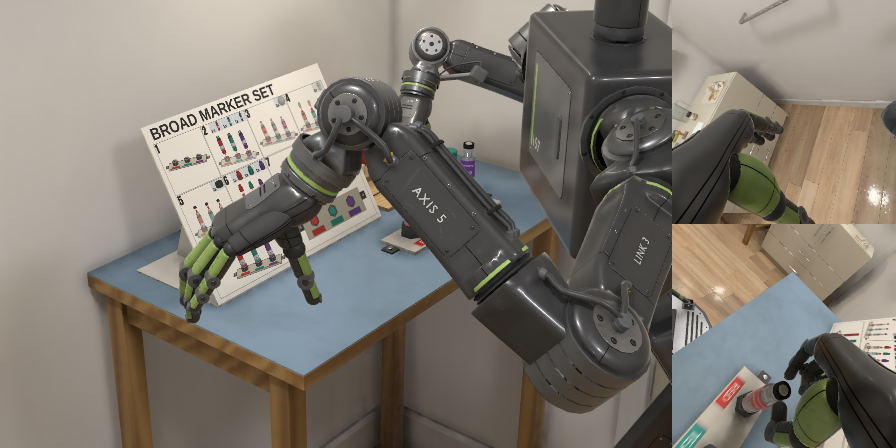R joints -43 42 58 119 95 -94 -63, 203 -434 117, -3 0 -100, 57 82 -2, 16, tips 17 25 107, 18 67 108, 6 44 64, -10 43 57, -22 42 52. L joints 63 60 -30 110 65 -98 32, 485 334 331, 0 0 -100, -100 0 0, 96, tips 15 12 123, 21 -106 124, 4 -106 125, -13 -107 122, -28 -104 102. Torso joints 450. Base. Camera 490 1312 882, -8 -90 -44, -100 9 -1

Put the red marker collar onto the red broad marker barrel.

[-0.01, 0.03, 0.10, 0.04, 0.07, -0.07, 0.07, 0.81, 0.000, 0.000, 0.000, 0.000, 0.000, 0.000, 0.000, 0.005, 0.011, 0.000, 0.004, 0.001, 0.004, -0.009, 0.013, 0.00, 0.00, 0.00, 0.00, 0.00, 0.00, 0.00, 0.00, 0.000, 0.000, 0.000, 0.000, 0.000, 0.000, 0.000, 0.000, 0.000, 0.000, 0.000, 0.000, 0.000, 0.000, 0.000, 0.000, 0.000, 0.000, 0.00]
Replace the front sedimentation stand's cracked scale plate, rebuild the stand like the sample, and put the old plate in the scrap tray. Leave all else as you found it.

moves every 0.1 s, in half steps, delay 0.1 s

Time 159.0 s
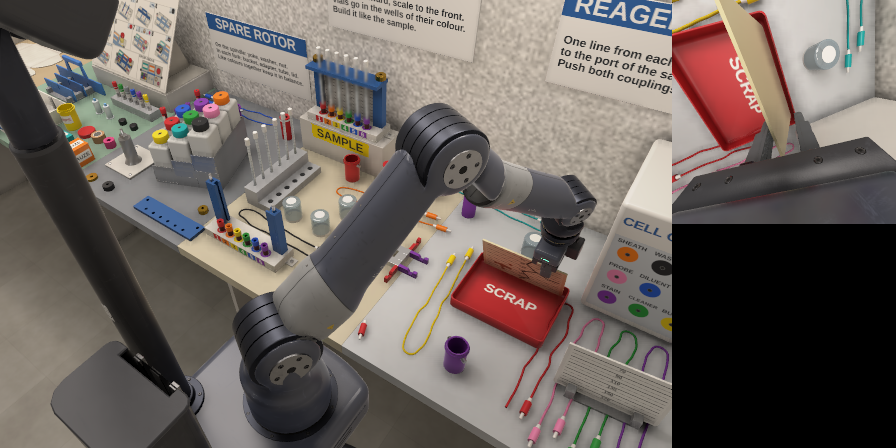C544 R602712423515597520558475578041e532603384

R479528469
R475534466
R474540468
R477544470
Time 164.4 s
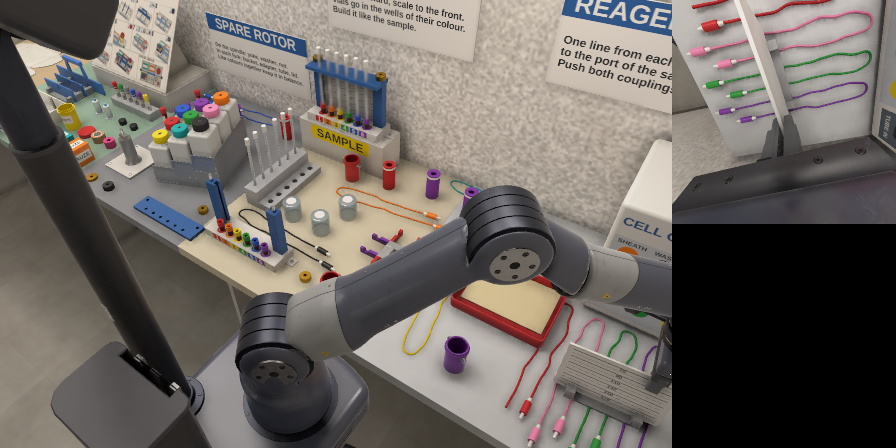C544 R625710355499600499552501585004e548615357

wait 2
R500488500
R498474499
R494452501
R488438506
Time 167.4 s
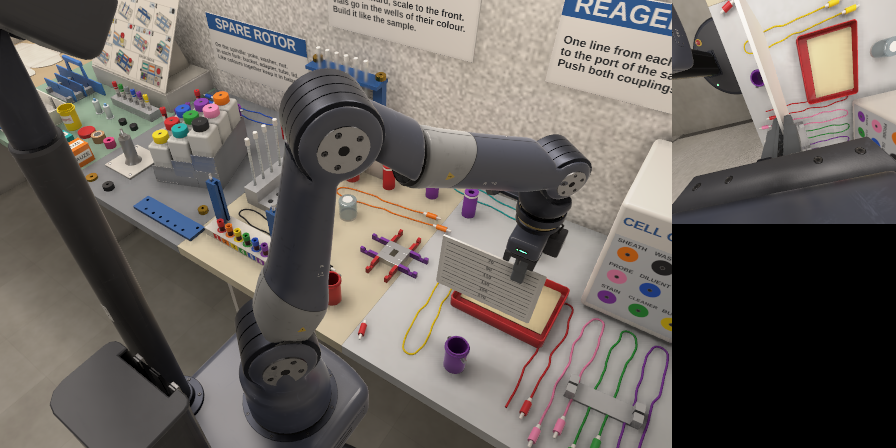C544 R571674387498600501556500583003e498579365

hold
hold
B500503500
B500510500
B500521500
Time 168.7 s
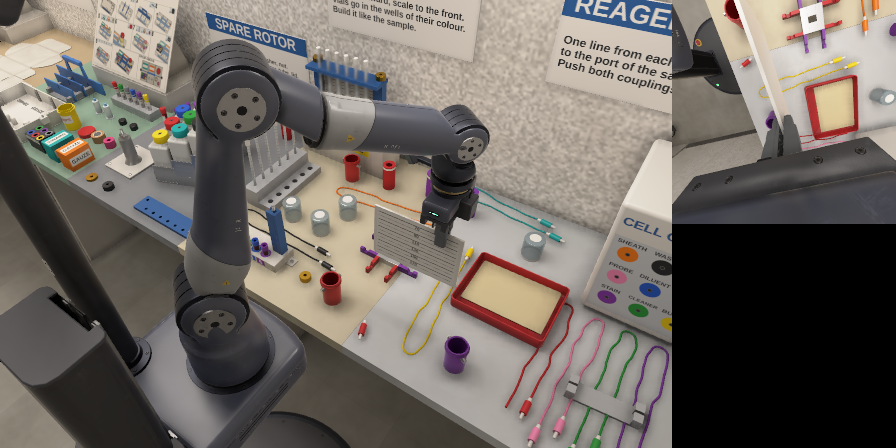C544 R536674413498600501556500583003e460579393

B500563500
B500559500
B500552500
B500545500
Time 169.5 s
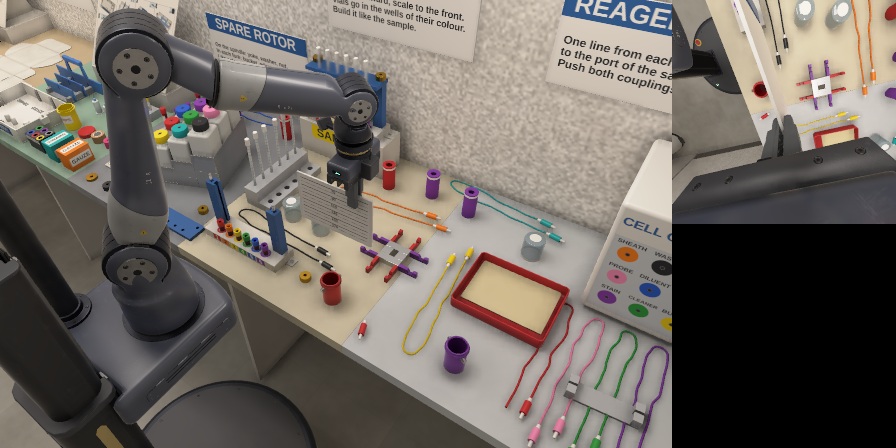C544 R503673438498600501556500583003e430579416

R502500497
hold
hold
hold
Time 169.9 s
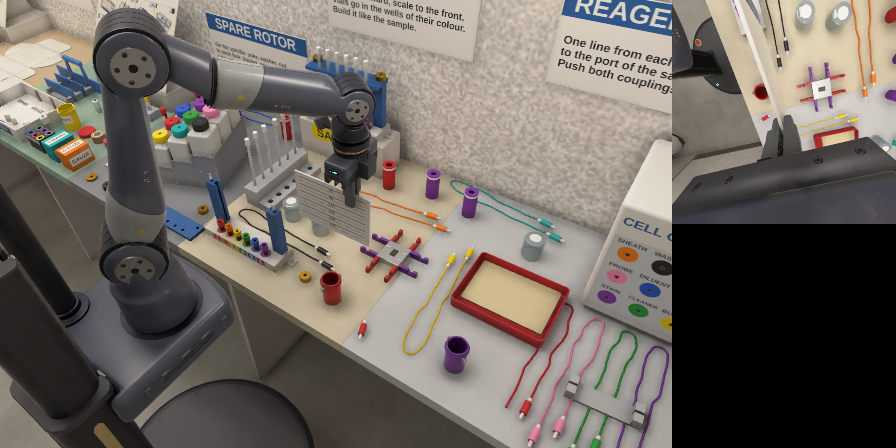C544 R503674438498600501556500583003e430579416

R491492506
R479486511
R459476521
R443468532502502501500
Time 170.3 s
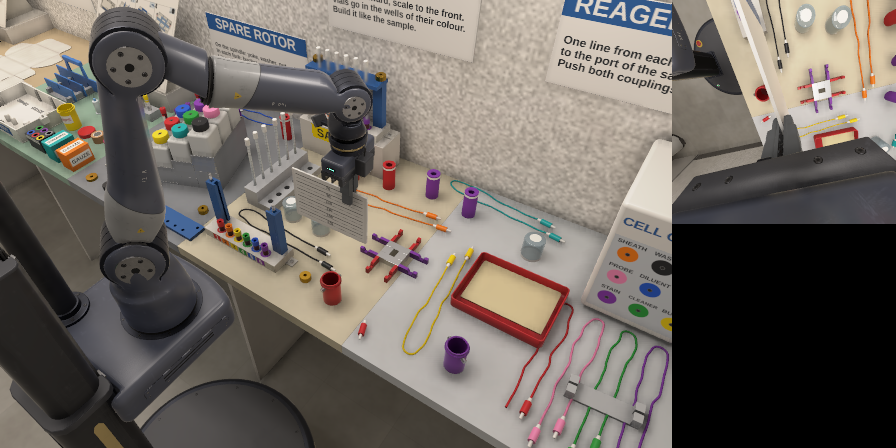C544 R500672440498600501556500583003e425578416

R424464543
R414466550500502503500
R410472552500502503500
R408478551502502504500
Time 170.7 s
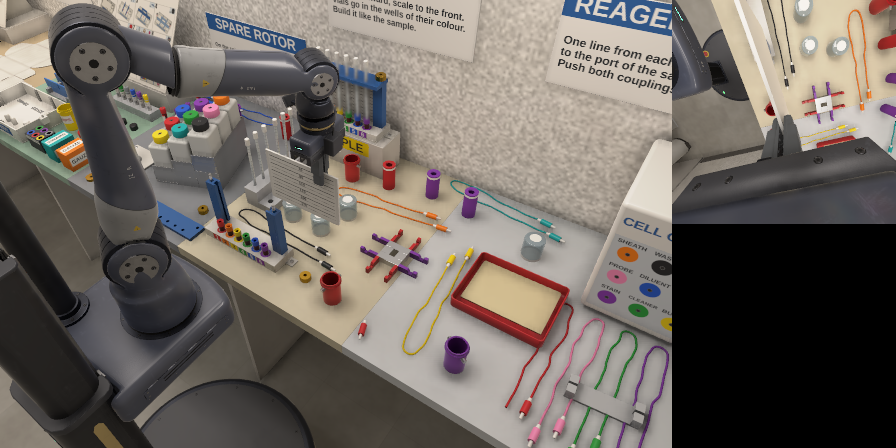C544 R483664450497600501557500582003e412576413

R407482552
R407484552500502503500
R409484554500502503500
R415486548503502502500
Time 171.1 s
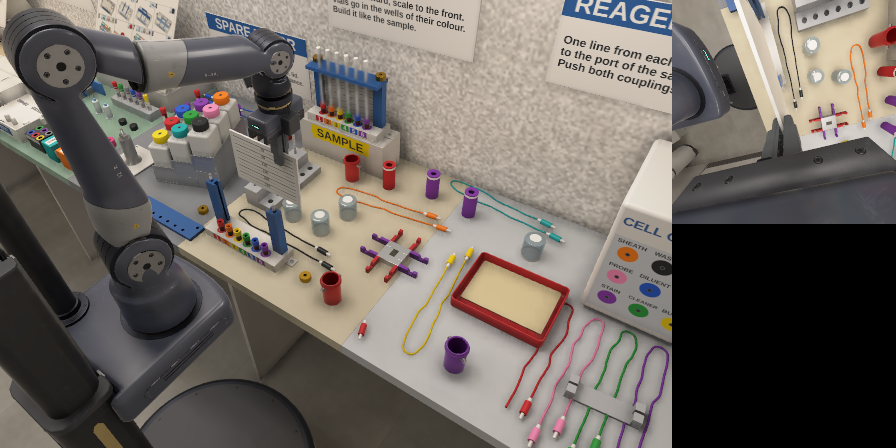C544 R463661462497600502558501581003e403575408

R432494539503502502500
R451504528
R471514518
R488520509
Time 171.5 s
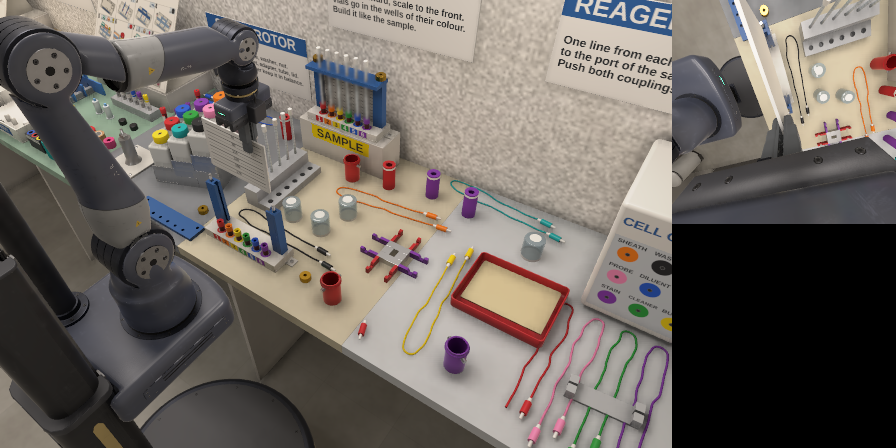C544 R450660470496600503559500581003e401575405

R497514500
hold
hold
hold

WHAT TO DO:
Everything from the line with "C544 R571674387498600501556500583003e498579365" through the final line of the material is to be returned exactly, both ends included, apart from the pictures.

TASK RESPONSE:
C544 R571674387498600501556500583003e498579365

hold
hold
B500503500
B500510500
B500521500
Time 168.7 s
C544 R536674413498600501556500583003e460579393

B500563500
B500559500
B500552500
B500545500
Time 169.5 s
C544 R503673438498600501556500583003e430579416

R502500497
hold
hold
hold
Time 169.9 s
C544 R503674438498600501556500583003e430579416

R491492506
R479486511
R459476521
R443468532502502501500
Time 170.3 s
C544 R500672440498600501556500583003e425578416

R424464543
R414466550500502503500
R410472552500502503500
R408478551502502504500
Time 170.7 s
C544 R483664450497600501557500582003e412576413

R407482552
R407484552500502503500
R409484554500502503500
R415486548503502502500
Time 171.1 s
C544 R463661462497600502558501581003e403575408

R432494539503502502500
R451504528
R471514518
R488520509
Time 171.5 s
C544 R450660470496600503559500581003e401575405

R497514500
hold
hold
hold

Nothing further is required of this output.